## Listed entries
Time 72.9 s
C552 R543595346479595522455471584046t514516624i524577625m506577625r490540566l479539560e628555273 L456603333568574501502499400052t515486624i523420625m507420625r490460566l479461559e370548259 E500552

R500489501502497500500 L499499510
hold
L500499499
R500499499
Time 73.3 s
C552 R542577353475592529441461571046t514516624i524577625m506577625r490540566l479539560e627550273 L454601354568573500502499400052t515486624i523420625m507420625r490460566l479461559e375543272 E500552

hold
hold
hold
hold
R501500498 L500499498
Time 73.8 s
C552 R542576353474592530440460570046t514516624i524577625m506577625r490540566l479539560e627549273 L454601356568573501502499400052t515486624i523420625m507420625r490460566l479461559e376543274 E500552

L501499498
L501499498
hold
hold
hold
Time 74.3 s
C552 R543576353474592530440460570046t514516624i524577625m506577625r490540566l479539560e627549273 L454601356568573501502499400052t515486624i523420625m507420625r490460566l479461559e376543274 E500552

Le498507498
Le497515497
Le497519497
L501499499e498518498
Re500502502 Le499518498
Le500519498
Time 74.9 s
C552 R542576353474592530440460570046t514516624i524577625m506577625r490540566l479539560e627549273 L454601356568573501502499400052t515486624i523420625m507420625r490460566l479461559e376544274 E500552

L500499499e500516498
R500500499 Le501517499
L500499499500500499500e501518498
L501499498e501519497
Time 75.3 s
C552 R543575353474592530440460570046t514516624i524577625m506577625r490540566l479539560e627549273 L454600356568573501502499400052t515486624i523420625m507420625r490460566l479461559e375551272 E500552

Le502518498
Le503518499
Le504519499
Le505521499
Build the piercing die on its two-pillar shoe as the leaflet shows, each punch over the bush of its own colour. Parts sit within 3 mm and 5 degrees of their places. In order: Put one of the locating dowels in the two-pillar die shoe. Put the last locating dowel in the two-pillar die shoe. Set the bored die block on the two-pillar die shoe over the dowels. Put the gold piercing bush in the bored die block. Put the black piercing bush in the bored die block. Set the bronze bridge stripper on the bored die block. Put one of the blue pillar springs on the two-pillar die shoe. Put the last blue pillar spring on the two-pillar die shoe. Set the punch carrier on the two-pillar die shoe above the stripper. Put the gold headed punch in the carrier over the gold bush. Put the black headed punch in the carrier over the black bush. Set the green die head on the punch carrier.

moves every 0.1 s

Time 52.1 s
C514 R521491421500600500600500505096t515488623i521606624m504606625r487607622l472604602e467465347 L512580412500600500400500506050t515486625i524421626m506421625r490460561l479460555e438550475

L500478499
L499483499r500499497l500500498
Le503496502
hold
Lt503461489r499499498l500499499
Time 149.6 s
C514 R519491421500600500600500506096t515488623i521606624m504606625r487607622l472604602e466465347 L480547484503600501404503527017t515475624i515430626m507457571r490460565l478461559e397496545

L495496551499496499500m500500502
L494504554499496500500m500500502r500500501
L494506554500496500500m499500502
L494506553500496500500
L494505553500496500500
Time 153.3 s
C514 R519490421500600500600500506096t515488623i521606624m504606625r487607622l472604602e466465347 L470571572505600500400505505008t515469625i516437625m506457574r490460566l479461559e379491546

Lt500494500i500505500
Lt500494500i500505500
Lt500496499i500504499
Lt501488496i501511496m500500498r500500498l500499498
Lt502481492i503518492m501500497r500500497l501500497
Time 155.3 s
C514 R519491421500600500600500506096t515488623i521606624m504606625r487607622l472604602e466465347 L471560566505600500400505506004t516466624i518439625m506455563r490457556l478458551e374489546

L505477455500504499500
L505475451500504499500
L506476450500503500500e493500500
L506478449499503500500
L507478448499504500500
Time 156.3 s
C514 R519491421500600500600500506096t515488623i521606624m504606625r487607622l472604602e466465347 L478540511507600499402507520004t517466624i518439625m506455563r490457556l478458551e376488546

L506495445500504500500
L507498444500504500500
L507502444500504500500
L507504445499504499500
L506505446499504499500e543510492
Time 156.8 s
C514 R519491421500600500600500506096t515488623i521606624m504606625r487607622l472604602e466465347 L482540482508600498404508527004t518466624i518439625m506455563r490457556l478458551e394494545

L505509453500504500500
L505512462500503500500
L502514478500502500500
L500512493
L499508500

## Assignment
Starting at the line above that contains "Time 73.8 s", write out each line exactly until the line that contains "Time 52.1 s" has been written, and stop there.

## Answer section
Time 73.8 s
C552 R542576353474592530440460570046t514516624i524577625m506577625r490540566l479539560e627549273 L454601356568573501502499400052t515486624i523420625m507420625r490460566l479461559e376543274 E500552

L501499498
L501499498
hold
hold
hold
Time 74.3 s
C552 R543576353474592530440460570046t514516624i524577625m506577625r490540566l479539560e627549273 L454601356568573501502499400052t515486624i523420625m507420625r490460566l479461559e376543274 E500552

Le498507498
Le497515497
Le497519497
L501499499e498518498
Re500502502 Le499518498
Le500519498
Time 74.9 s
C552 R542576353474592530440460570046t514516624i524577625m506577625r490540566l479539560e627549273 L454601356568573501502499400052t515486624i523420625m507420625r490460566l479461559e376544274 E500552

L500499499e500516498
R500500499 Le501517499
L500499499500500499500e501518498
L501499498e501519497
Time 75.3 s
C552 R543575353474592530440460570046t514516624i524577625m506577625r490540566l479539560e627549273 L454600356568573501502499400052t515486624i523420625m507420625r490460566l479461559e375551272 E500552

Le502518498
Le503518499
Le504519499
Le505521499
Build the piercing die on its two-pillar shoe as the leaflet shows, each punch over the bush of its own colour. Parts sit within 3 mm and 5 degrees of their places. In order: Put one of the locating dowels in the two-pillar die shoe. Put the last locating dowel in the two-pillar die shoe. Set the bored die block on the two-pillar die shoe over the dowels. Put the gold piercing bush in the bored die block. Put the black piercing bush in the bored die block. Set the bronze bridge stripper on the bored die block. Put one of the blue pillar springs on the two-pillar die shoe. Put the last blue pillar spring on the two-pillar die shoe. Set the punch carrier on the two-pillar die shoe above the stripper. Put the gold headed punch in the carrier over the gold bush. Put the black headed punch in the carrier over the black bush. Set the green die head on the punch carrier.

moves every 0.1 s

Time 52.1 s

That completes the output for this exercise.